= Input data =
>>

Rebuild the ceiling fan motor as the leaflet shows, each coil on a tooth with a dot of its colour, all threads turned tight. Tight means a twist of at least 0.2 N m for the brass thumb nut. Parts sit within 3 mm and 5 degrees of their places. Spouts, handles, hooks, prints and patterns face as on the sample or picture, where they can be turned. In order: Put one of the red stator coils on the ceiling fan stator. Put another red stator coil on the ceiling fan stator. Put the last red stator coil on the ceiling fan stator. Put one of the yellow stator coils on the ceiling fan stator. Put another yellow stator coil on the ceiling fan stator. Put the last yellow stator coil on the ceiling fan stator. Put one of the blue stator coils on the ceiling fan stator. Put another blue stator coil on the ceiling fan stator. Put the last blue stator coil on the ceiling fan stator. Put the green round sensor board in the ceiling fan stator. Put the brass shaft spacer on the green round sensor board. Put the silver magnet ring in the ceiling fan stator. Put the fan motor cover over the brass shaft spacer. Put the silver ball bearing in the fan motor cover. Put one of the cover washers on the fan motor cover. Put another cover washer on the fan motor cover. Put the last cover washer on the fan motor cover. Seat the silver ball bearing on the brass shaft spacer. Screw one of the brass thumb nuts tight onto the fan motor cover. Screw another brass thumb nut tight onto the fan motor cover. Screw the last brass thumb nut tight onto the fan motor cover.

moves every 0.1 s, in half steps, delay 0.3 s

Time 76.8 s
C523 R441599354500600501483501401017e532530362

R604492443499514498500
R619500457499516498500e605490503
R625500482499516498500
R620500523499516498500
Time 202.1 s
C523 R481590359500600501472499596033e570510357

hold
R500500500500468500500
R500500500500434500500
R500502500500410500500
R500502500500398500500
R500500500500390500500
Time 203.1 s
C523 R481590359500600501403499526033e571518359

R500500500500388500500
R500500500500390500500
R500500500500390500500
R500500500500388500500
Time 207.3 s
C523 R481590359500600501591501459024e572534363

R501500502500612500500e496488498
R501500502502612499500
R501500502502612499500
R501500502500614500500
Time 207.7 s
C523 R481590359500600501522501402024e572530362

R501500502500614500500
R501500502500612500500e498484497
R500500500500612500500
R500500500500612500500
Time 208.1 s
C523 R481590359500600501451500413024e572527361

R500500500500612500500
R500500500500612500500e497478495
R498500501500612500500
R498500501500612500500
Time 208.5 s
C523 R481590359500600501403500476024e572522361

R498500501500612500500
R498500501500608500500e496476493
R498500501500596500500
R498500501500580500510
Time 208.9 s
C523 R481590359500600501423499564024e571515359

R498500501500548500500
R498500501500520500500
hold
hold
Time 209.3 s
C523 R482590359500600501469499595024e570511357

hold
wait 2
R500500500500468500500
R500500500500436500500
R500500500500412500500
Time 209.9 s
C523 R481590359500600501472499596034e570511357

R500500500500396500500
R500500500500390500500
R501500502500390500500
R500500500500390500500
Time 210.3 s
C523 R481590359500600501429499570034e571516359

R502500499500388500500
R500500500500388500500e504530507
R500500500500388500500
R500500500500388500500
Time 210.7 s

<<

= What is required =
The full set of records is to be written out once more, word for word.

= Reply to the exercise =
Rebuild the ceiling fan motor as the leaflet shows, each coil on a tooth with a dot of its colour, all threads turned tight. Tight means a twist of at least 0.2 N m for the brass thumb nut. Parts sit within 3 mm and 5 degrees of their places. Spouts, handles, hooks, prints and patterns face as on the sample or picture, where they can be turned. In order: Put one of the red stator coils on the ceiling fan stator. Put another red stator coil on the ceiling fan stator. Put the last red stator coil on the ceiling fan stator. Put one of the yellow stator coils on the ceiling fan stator. Put another yellow stator coil on the ceiling fan stator. Put the last yellow stator coil on the ceiling fan stator. Put one of the blue stator coils on the ceiling fan stator. Put another blue stator coil on the ceiling fan stator. Put the last blue stator coil on the ceiling fan stator. Put the green round sensor board in the ceiling fan stator. Put the brass shaft spacer on the green round sensor board. Put the silver magnet ring in the ceiling fan stator. Put the fan motor cover over the brass shaft spacer. Put the silver ball bearing in the fan motor cover. Put one of the cover washers on the fan motor cover. Put another cover washer on the fan motor cover. Put the last cover washer on the fan motor cover. Seat the silver ball bearing on the brass shaft spacer. Screw one of the brass thumb nuts tight onto the fan motor cover. Screw another brass thumb nut tight onto the fan motor cover. Screw the last brass thumb nut tight onto the fan motor cover.

moves every 0.1 s, in half steps, delay 0.3 s

Time 76.8 s
C523 R441599354500600501483501401017e532530362

R604492443499514498500
R619500457499516498500e605490503
R625500482499516498500
R620500523499516498500
Time 202.1 s
C523 R481590359500600501472499596033e570510357

hold
R500500500500468500500
R500500500500434500500
R500502500500410500500
R500502500500398500500
R500500500500390500500
Time 203.1 s
C523 R481590359500600501403499526033e571518359

R500500500500388500500
R500500500500390500500
R500500500500390500500
R500500500500388500500
Time 207.3 s
C523 R481590359500600501591501459024e572534363

R501500502500612500500e496488498
R501500502502612499500
R501500502502612499500
R501500502500614500500
Time 207.7 s
C523 R481590359500600501522501402024e572530362

R501500502500614500500
R501500502500612500500e498484497
R500500500500612500500
R500500500500612500500
Time 208.1 s
C523 R481590359500600501451500413024e572527361

R500500500500612500500
R500500500500612500500e497478495
R498500501500612500500
R498500501500612500500
Time 208.5 s
C523 R481590359500600501403500476024e572522361

R498500501500612500500
R498500501500608500500e496476493
R498500501500596500500
R498500501500580500510
Time 208.9 s
C523 R481590359500600501423499564024e571515359

R498500501500548500500
R498500501500520500500
hold
hold
Time 209.3 s
C523 R482590359500600501469499595024e570511357

hold
wait 2
R500500500500468500500
R500500500500436500500
R500500500500412500500
Time 209.9 s
C523 R481590359500600501472499596034e570511357

R500500500500396500500
R500500500500390500500
R501500502500390500500
R500500500500390500500
Time 210.3 s
C523 R481590359500600501429499570034e571516359

R502500499500388500500
R500500500500388500500e504530507
R500500500500388500500
R500500500500388500500
Time 210.7 s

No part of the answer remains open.